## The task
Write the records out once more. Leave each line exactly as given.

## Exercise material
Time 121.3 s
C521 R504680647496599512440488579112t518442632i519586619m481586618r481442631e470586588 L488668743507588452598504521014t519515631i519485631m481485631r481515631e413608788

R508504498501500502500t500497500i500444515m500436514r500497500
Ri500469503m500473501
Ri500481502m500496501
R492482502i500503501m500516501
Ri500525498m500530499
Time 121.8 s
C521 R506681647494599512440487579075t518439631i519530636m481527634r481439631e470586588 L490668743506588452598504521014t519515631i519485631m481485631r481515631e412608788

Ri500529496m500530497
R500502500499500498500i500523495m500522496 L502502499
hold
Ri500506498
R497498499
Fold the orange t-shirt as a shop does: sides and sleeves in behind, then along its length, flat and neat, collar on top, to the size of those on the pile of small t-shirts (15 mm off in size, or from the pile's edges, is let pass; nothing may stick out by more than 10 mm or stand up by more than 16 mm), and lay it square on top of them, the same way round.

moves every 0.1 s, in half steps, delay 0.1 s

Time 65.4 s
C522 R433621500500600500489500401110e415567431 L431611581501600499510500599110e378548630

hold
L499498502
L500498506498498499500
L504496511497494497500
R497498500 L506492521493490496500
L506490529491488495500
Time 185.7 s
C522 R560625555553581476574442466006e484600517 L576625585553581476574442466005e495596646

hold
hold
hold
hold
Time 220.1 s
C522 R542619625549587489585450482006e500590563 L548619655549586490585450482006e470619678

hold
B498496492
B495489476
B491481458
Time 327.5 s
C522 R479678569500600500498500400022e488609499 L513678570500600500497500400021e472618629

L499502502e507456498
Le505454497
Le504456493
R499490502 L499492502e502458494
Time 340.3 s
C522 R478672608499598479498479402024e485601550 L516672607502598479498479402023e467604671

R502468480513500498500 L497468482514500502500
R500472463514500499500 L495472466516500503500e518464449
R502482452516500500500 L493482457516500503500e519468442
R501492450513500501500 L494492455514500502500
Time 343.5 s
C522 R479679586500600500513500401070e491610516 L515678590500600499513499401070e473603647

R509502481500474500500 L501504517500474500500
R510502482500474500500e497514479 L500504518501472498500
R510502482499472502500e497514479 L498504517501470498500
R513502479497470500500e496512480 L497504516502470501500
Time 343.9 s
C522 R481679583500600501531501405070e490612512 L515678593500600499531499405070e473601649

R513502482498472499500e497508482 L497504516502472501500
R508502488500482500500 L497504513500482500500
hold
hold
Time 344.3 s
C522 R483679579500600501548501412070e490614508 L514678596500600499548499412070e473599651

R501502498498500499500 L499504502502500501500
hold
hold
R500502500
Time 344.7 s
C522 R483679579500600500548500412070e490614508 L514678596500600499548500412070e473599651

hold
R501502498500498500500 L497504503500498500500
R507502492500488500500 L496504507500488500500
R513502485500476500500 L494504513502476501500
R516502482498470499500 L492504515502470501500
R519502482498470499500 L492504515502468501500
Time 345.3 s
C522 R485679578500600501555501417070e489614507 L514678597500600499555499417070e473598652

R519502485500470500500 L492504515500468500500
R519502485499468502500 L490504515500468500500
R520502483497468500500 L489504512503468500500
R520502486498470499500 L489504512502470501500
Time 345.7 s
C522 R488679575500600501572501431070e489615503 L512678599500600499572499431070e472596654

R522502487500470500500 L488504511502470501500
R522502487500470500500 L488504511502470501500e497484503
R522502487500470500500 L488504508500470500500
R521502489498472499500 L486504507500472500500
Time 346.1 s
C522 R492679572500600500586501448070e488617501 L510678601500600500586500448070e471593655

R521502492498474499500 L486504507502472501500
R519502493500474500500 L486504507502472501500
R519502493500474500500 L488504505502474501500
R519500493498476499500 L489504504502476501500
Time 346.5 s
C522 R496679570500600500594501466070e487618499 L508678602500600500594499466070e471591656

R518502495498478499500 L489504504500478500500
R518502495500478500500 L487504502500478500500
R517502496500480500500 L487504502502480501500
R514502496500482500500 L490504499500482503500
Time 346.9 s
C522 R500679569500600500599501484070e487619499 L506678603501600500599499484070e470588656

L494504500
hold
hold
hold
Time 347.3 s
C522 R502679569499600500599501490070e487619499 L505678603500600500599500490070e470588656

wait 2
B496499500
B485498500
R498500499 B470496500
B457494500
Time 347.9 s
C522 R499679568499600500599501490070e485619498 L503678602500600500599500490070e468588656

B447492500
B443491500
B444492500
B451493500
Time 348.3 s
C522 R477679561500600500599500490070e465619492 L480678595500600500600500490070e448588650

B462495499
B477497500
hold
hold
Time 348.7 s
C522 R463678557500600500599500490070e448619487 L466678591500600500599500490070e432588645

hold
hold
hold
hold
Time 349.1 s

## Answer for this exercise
Time 121.3 s
C521 R504680647496599512440488579112t518442632i519586619m481586618r481442631e470586588 L488668743507588452598504521014t519515631i519485631m481485631r481515631e413608788

R508504498501500502500t500497500i500444515m500436514r500497500
Ri500469503m500473501
Ri500481502m500496501
R492482502i500503501m500516501
Ri500525498m500530499
Time 121.8 s
C521 R506681647494599512440487579075t518439631i519530636m481527634r481439631e470586588 L490668743506588452598504521014t519515631i519485631m481485631r481515631e412608788

Ri500529496m500530497
R500502500499500498500i500523495m500522496 L502502499
hold
Ri500506498
R497498499
Fold the orange t-shirt as a shop does: sides and sleeves in behind, then along its length, flat and neat, collar on top, to the size of those on the pile of small t-shirts (15 mm off in size, or from the pile's edges, is let pass; nothing may stick out by more than 10 mm or stand up by more than 16 mm), and lay it square on top of them, the same way round.

moves every 0.1 s, in half steps, delay 0.1 s

Time 65.4 s
C522 R433621500500600500489500401110e415567431 L431611581501600499510500599110e378548630

hold
L499498502
L500498506498498499500
L504496511497494497500
R497498500 L506492521493490496500
L506490529491488495500
Time 185.7 s
C522 R560625555553581476574442466006e484600517 L576625585553581476574442466005e495596646

hold
hold
hold
hold
Time 220.1 s
C522 R542619625549587489585450482006e500590563 L548619655549586490585450482006e470619678

hold
B498496492
B495489476
B491481458
Time 327.5 s
C522 R479678569500600500498500400022e488609499 L513678570500600500497500400021e472618629

L499502502e507456498
Le505454497
Le504456493
R499490502 L499492502e502458494
Time 340.3 s
C522 R478672608499598479498479402024e485601550 L516672607502598479498479402023e467604671

R502468480513500498500 L497468482514500502500
R500472463514500499500 L495472466516500503500e518464449
R502482452516500500500 L493482457516500503500e519468442
R501492450513500501500 L494492455514500502500
Time 343.5 s
C522 R479679586500600500513500401070e491610516 L515678590500600499513499401070e473603647

R509502481500474500500 L501504517500474500500
R510502482500474500500e497514479 L500504518501472498500
R510502482499472502500e497514479 L498504517501470498500
R513502479497470500500e496512480 L497504516502470501500
Time 343.9 s
C522 R481679583500600501531501405070e490612512 L515678593500600499531499405070e473601649

R513502482498472499500e497508482 L497504516502472501500
R508502488500482500500 L497504513500482500500
hold
hold
Time 344.3 s
C522 R483679579500600501548501412070e490614508 L514678596500600499548499412070e473599651

R501502498498500499500 L499504502502500501500
hold
hold
R500502500
Time 344.7 s
C522 R483679579500600500548500412070e490614508 L514678596500600499548500412070e473599651

hold
R501502498500498500500 L497504503500498500500
R507502492500488500500 L496504507500488500500
R513502485500476500500 L494504513502476501500
R516502482498470499500 L492504515502470501500
R519502482498470499500 L492504515502468501500
Time 345.3 s
C522 R485679578500600501555501417070e489614507 L514678597500600499555499417070e473598652

R519502485500470500500 L492504515500468500500
R519502485499468502500 L490504515500468500500
R520502483497468500500 L489504512503468500500
R520502486498470499500 L489504512502470501500
Time 345.7 s
C522 R488679575500600501572501431070e489615503 L512678599500600499572499431070e472596654

R522502487500470500500 L488504511502470501500
R522502487500470500500 L488504511502470501500e497484503
R522502487500470500500 L488504508500470500500
R521502489498472499500 L486504507500472500500
Time 346.1 s
C522 R492679572500600500586501448070e488617501 L510678601500600500586500448070e471593655

R521502492498474499500 L486504507502472501500
R519502493500474500500 L486504507502472501500
R519502493500474500500 L488504505502474501500
R519500493498476499500 L489504504502476501500
Time 346.5 s
C522 R496679570500600500594501466070e487618499 L508678602500600500594499466070e471591656

R518502495498478499500 L489504504500478500500
R518502495500478500500 L487504502500478500500
R517502496500480500500 L487504502502480501500
R514502496500482500500 L490504499500482503500
Time 346.9 s
C522 R500679569500600500599501484070e487619499 L506678603501600500599499484070e470588656

L494504500
hold
hold
hold
Time 347.3 s
C522 R502679569499600500599501490070e487619499 L505678603500600500599500490070e470588656

wait 2
B496499500
B485498500
R498500499 B470496500
B457494500
Time 347.9 s
C522 R499679568499600500599501490070e485619498 L503678602500600500599500490070e468588656

B447492500
B443491500
B444492500
B451493500
Time 348.3 s
C522 R477679561500600500599500490070e465619492 L480678595500600500600500490070e448588650

B462495499
B477497500
hold
hold
Time 348.7 s
C522 R463678557500600500599500490070e448619487 L466678591500600500599500490070e432588645

hold
hold
hold
hold
Time 349.1 s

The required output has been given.